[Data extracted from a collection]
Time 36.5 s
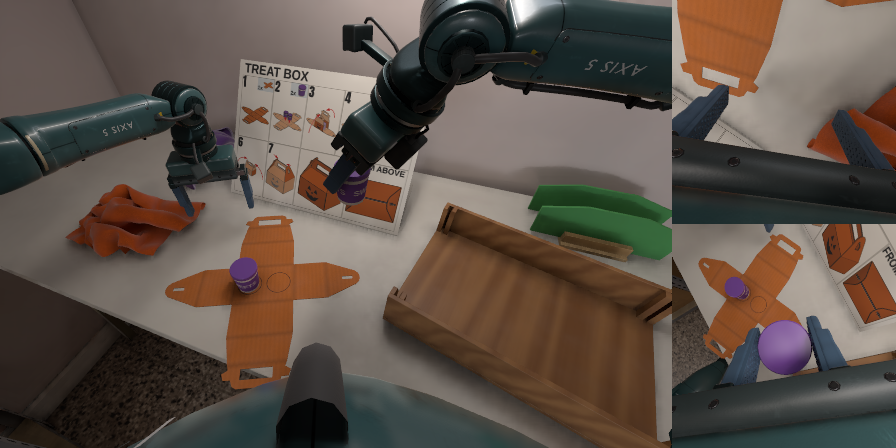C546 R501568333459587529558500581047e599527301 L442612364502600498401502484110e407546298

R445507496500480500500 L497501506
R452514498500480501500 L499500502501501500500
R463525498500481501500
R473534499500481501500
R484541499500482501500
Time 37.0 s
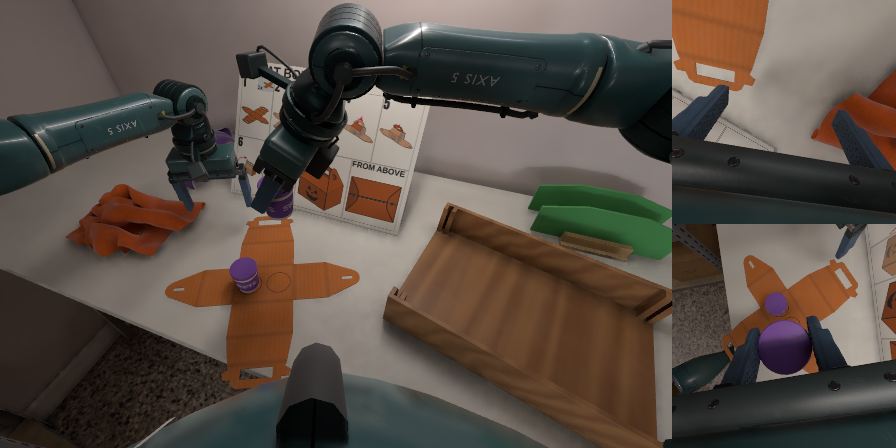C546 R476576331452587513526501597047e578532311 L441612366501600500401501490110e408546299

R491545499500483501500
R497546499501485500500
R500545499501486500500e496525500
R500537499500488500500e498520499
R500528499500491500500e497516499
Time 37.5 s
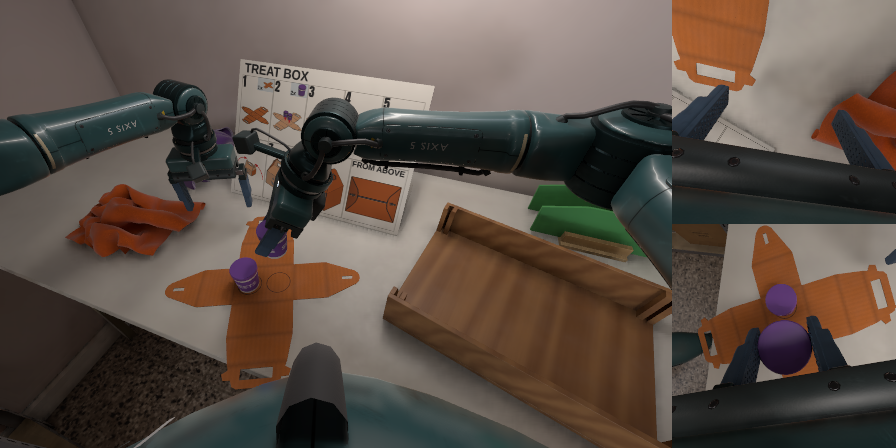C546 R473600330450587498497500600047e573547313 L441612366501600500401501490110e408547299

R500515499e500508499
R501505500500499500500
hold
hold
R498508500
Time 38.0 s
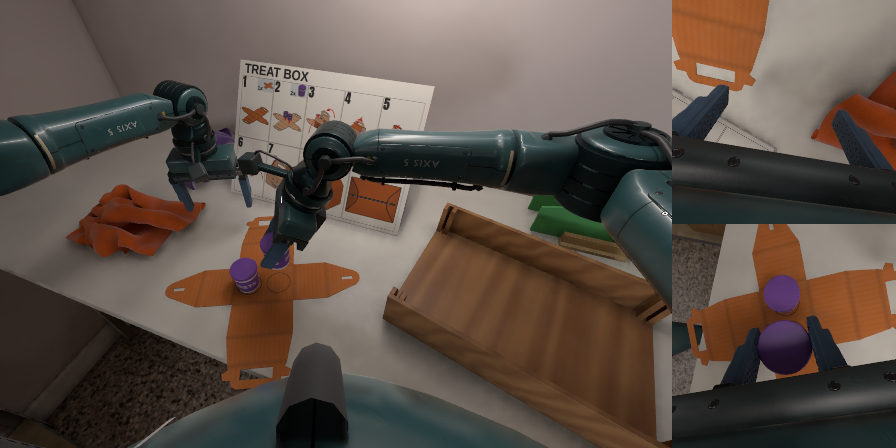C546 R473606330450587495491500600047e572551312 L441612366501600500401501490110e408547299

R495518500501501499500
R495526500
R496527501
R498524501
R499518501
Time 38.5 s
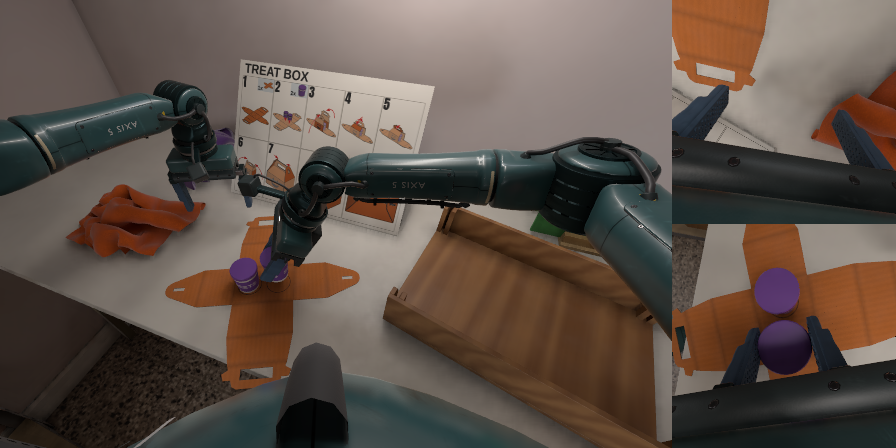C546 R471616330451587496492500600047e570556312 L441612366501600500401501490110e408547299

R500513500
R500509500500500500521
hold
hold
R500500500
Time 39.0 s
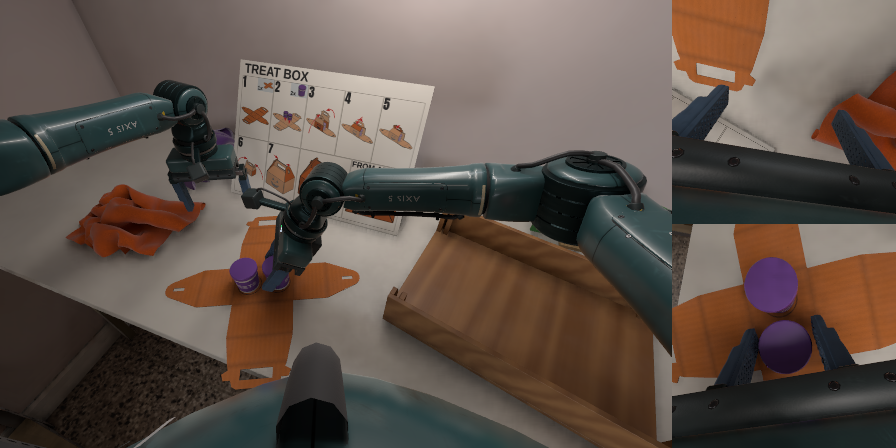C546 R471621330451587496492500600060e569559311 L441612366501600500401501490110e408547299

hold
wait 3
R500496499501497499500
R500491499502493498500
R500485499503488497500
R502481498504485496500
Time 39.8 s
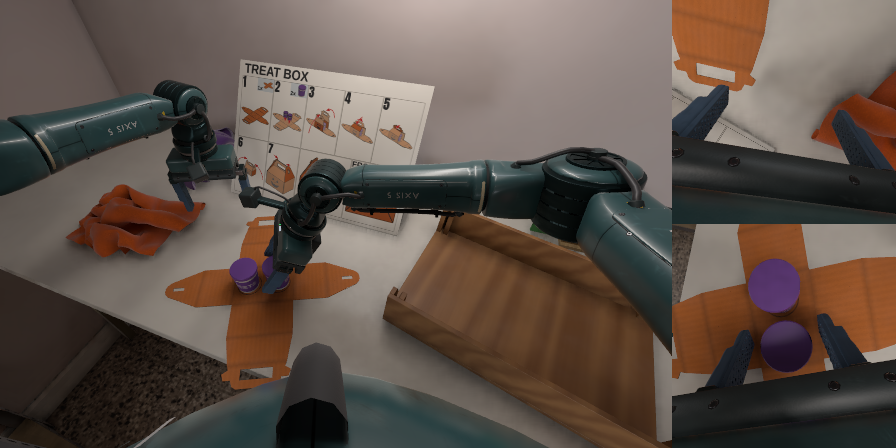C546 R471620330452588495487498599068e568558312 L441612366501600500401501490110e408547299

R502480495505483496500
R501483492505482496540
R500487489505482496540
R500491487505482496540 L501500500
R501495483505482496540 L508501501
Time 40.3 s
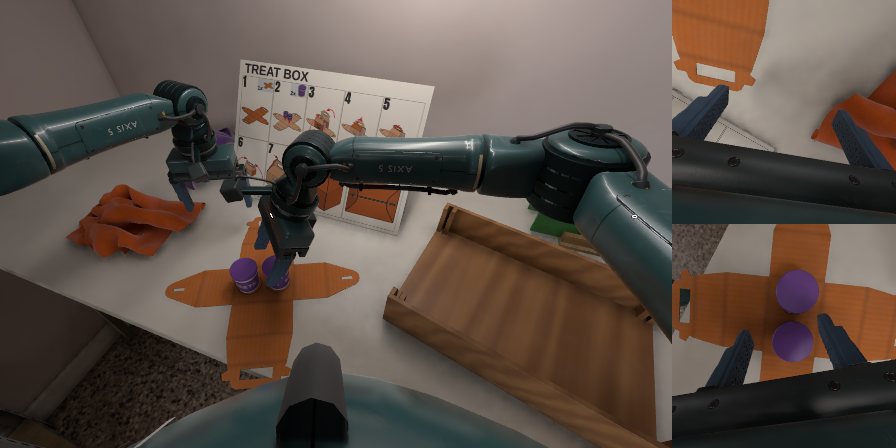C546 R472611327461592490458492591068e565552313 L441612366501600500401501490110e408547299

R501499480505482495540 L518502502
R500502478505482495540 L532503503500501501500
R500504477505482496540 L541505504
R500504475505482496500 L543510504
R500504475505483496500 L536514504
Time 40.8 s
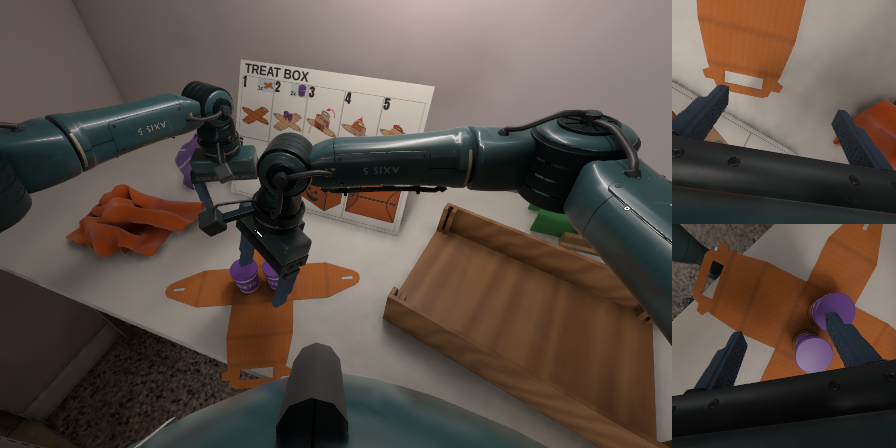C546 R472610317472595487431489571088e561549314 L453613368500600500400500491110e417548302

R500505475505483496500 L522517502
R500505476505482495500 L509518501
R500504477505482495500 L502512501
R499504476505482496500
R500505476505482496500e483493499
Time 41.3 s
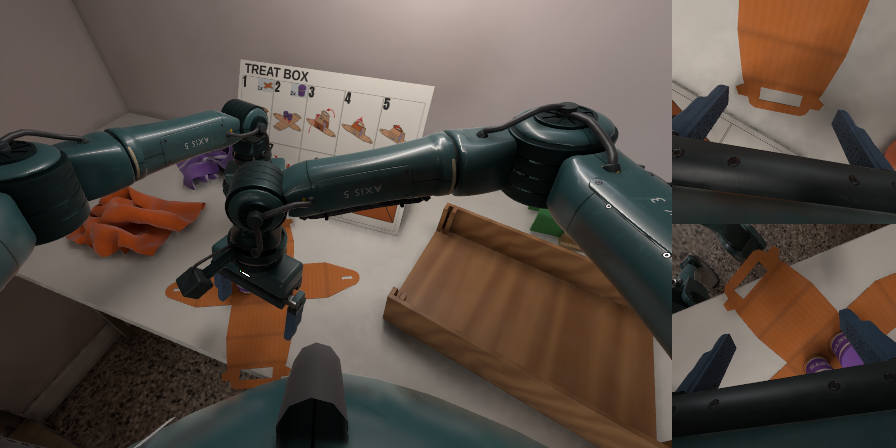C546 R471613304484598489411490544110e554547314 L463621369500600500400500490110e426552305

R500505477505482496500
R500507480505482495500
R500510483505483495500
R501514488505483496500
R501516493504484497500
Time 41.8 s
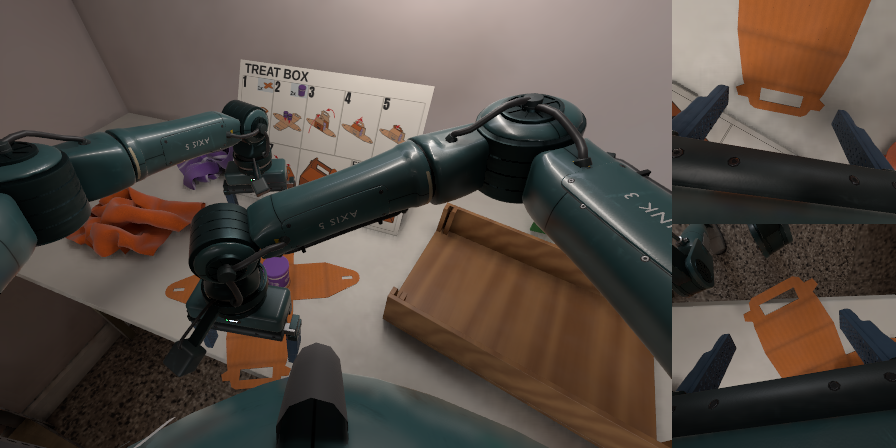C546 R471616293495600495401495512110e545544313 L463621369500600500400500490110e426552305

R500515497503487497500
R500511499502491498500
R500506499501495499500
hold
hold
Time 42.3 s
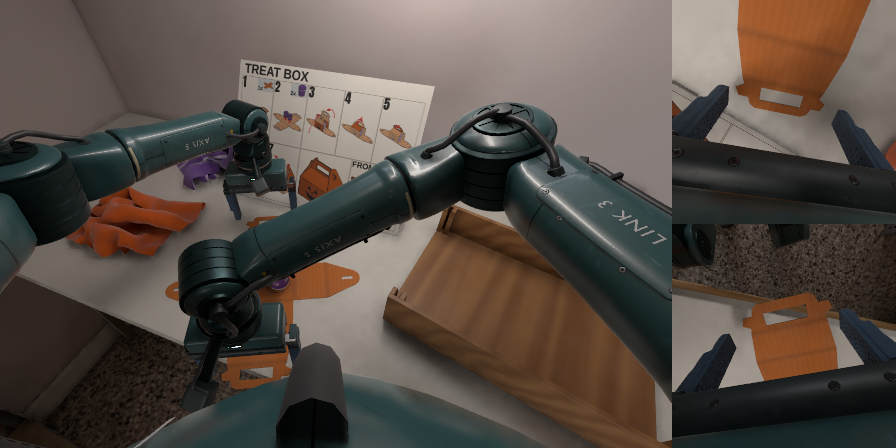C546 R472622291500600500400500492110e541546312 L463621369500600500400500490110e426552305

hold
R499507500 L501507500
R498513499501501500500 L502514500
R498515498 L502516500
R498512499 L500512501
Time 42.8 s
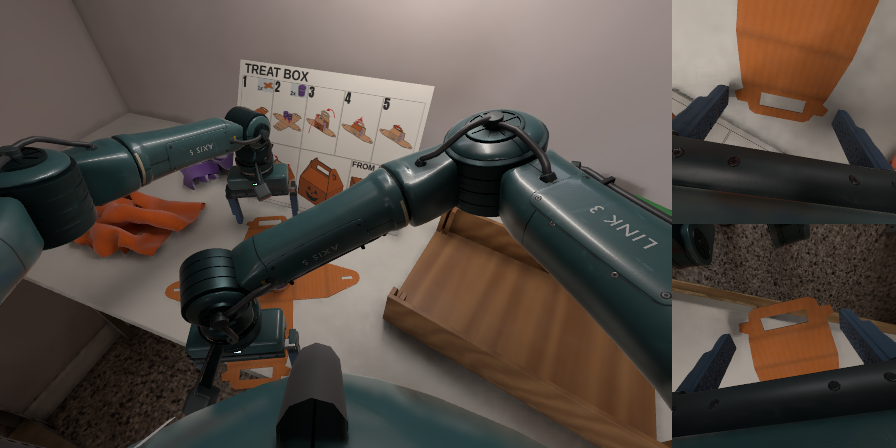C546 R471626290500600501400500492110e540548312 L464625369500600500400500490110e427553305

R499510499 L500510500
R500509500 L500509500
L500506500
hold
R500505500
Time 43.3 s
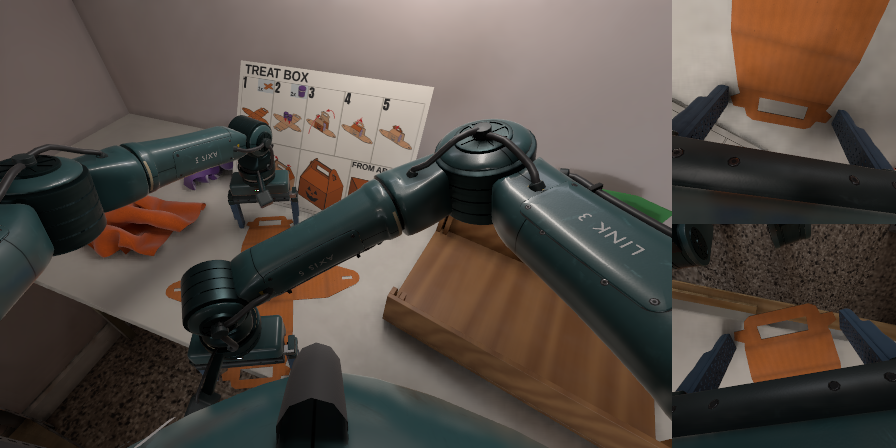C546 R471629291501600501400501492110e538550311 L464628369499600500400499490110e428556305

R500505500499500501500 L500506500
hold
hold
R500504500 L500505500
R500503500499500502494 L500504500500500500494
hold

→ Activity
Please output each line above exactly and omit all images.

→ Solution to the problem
Time 36.5 s
C546 R501568333459587529558500581047e599527301 L442612364502600498401502484110e407546298

R445507496500480500500 L497501506
R452514498500480501500 L499500502501501500500
R463525498500481501500
R473534499500481501500
R484541499500482501500
Time 37.0 s
C546 R476576331452587513526501597047e578532311 L441612366501600500401501490110e408546299

R491545499500483501500
R497546499501485500500
R500545499501486500500e496525500
R500537499500488500500e498520499
R500528499500491500500e497516499
Time 37.5 s
C546 R473600330450587498497500600047e573547313 L441612366501600500401501490110e408547299

R500515499e500508499
R501505500500499500500
hold
hold
R498508500
Time 38.0 s
C546 R473606330450587495491500600047e572551312 L441612366501600500401501490110e408547299

R495518500501501499500
R495526500
R496527501
R498524501
R499518501
Time 38.5 s
C546 R471616330451587496492500600047e570556312 L441612366501600500401501490110e408547299

R500513500
R500509500500500500521
hold
hold
R500500500
Time 39.0 s
C546 R471621330451587496492500600060e569559311 L441612366501600500401501490110e408547299

hold
wait 3
R500496499501497499500
R500491499502493498500
R500485499503488497500
R502481498504485496500
Time 39.8 s
C546 R471620330452588495487498599068e568558312 L441612366501600500401501490110e408547299

R502480495505483496500
R501483492505482496540
R500487489505482496540
R500491487505482496540 L501500500
R501495483505482496540 L508501501
Time 40.3 s
C546 R472611327461592490458492591068e565552313 L441612366501600500401501490110e408547299

R501499480505482495540 L518502502
R500502478505482495540 L532503503500501501500
R500504477505482496540 L541505504
R500504475505482496500 L543510504
R500504475505483496500 L536514504
Time 40.8 s
C546 R472610317472595487431489571088e561549314 L453613368500600500400500491110e417548302

R500505475505483496500 L522517502
R500505476505482495500 L509518501
R500504477505482495500 L502512501
R499504476505482496500
R500505476505482496500e483493499
Time 41.3 s
C546 R471613304484598489411490544110e554547314 L463621369500600500400500490110e426552305

R500505477505482496500
R500507480505482495500
R500510483505483495500
R501514488505483496500
R501516493504484497500
Time 41.8 s
C546 R471616293495600495401495512110e545544313 L463621369500600500400500490110e426552305

R500515497503487497500
R500511499502491498500
R500506499501495499500
hold
hold
Time 42.3 s
C546 R472622291500600500400500492110e541546312 L463621369500600500400500490110e426552305

hold
R499507500 L501507500
R498513499501501500500 L502514500
R498515498 L502516500
R498512499 L500512501
Time 42.8 s
C546 R471626290500600501400500492110e540548312 L464625369500600500400500490110e427553305

R499510499 L500510500
R500509500 L500509500
L500506500
hold
R500505500
Time 43.3 s
C546 R471629291501600501400501492110e538550311 L464628369499600500400499490110e428556305

R500505500499500501500 L500506500
hold
hold
R500504500 L500505500
R500503500499500502494 L500504500500500500494
hold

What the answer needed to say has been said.